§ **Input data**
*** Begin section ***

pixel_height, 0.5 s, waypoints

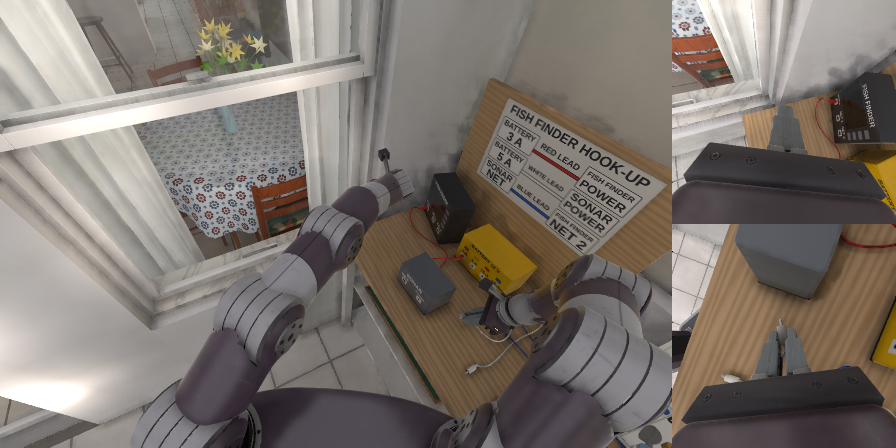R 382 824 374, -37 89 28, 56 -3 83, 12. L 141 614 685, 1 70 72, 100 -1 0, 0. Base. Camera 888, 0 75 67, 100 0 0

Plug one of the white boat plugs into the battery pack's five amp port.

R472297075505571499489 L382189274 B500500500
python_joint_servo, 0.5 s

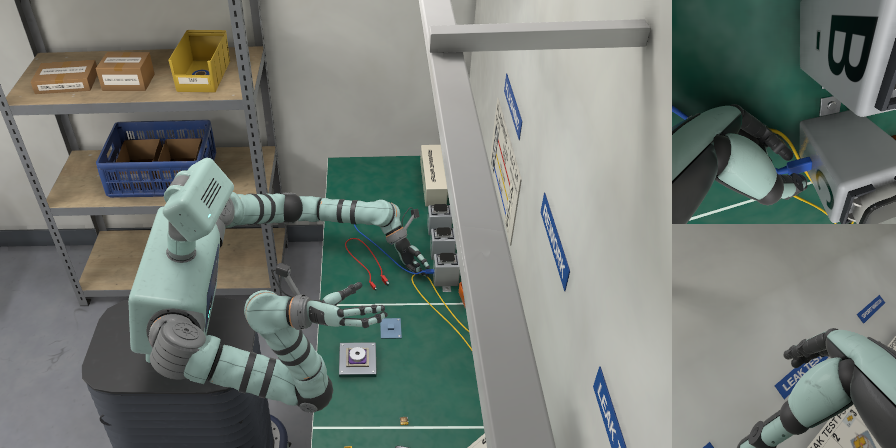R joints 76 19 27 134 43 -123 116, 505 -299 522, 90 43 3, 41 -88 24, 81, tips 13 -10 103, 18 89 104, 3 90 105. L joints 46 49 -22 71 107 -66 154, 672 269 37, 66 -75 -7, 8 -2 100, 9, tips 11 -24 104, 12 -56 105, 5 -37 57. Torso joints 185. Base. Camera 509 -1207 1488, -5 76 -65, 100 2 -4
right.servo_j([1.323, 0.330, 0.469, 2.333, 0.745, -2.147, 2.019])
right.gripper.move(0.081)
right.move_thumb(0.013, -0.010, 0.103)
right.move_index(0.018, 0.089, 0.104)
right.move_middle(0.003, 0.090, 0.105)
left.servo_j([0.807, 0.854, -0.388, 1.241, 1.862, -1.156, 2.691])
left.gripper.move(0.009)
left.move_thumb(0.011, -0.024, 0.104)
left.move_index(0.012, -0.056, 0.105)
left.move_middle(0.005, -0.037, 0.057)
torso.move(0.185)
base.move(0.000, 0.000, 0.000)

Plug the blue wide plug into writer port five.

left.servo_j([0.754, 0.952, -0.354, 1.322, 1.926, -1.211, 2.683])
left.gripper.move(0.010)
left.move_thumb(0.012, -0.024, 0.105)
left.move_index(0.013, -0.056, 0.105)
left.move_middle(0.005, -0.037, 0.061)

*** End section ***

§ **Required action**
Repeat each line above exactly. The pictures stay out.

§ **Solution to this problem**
pixel_height, 0.5 s, waypoints

R 382 824 374, -37 89 28, 56 -3 83, 12. L 141 614 685, 1 70 72, 100 -1 0, 0. Base. Camera 888, 0 75 67, 100 0 0

Plug one of the white boat plugs into the battery pack's five amp port.

R472297075505571499489 L382189274 B500500500
python_joint_servo, 0.5 s

R joints 76 19 27 134 43 -123 116, 505 -299 522, 90 43 3, 41 -88 24, 81, tips 13 -10 103, 18 89 104, 3 90 105. L joints 46 49 -22 71 107 -66 154, 672 269 37, 66 -75 -7, 8 -2 100, 9, tips 11 -24 104, 12 -56 105, 5 -37 57. Torso joints 185. Base. Camera 509 -1207 1488, -5 76 -65, 100 2 -4
right.servo_j([1.323, 0.330, 0.469, 2.333, 0.745, -2.147, 2.019])
right.gripper.move(0.081)
right.move_thumb(0.013, -0.010, 0.103)
right.move_index(0.018, 0.089, 0.104)
right.move_middle(0.003, 0.090, 0.105)
left.servo_j([0.807, 0.854, -0.388, 1.241, 1.862, -1.156, 2.691])
left.gripper.move(0.009)
left.move_thumb(0.011, -0.024, 0.104)
left.move_index(0.012, -0.056, 0.105)
left.move_middle(0.005, -0.037, 0.057)
torso.move(0.185)
base.move(0.000, 0.000, 0.000)

Plug the blue wide plug into writer port five.

left.servo_j([0.754, 0.952, -0.354, 1.322, 1.926, -1.211, 2.683])
left.gripper.move(0.010)
left.move_thumb(0.012, -0.024, 0.105)
left.move_index(0.013, -0.056, 0.105)
left.move_middle(0.005, -0.037, 0.061)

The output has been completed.